Nel nord della Siria sono difatti presenti milizie provenienti dalla Turchia e dall’Iraq, i cosiddetti “ribelli moderati” e i terroristi dell’Isis. L’arcivescovo cattolico-siriaco di Hassaké-Nisibi, monsignor Jacques Behnan Hindo, dichiarerà di aver sentito più volte leader curdi parlare di un piano di estirpazione dei cristiani del Rojava e della volontà di cambiare la demografia del Paese. Tornando alla Francia e ai suoi interessi neocolonialisti in Siria, l’Eliseo è ancora presente nel nord della Siria con ben 9 basi militari e di intelligence, otto delle quali impiantate da Emmanuel Macron oltre all’ex cementificio Lafarge.

La mappa è stata pubblicata dalla Turchia per comprovare la presenza ancora attiva di Parigi, dopo il disimpegno americano voluto dal presidente Donald Trump.

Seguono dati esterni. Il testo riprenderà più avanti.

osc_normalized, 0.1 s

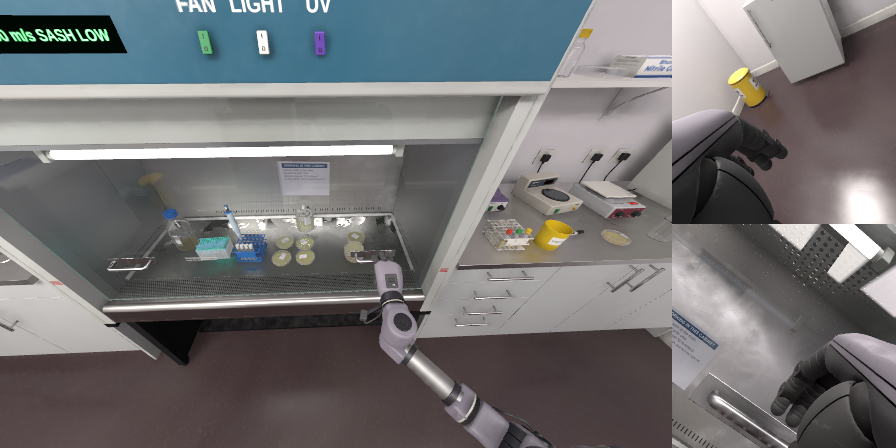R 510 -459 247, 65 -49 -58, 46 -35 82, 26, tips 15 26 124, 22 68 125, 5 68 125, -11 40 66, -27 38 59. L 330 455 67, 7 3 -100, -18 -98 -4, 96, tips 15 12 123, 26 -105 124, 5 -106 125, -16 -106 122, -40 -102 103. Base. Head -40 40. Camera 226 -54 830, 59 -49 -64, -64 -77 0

Nel febbraio del 2018, Vasily Nebenzya, rappresentante permanente della Russia presso le Nazioni Unite, annunciava che i curdi siriani avevano concesso l’amnistia a 120 miliziani dell’Isis, assoldandoli in seguito nell’Unità di protezione nazionale (Ypg). Ora il fronte si è completamente capovolto: i curdi, abbandonati dagli alleati occidentali e alla mercé dell’esercito turco (alleato sul campo con i cosiddetti “ribelli moderati”), hanno acconsentito alla pacificazione nazionale con il governo di Damasco, ricevendo quindi l’appoggio militare dell’esercito arabo siriano.

Nel frattempo, dalla Francia arrivano rassicurazioni, non richieste, dal ministro degli Esteri Jean-Yves Le Drian, il quale ha affermato di avere il controllo sulla situazione in Rojava in merito agli jihadisti arrestati e detenuti nelle carceri locali, chiedendo una riunione d’emergenza della coalizione creata per combattere lo Stato Islamico. Stando a tali dichiarazioni, sembrerebbe così che la Francia non abbia ancora abbandonato le sue mire neocolonialiste e voglia ancora interferire all’interno del territorio sovrano siriano.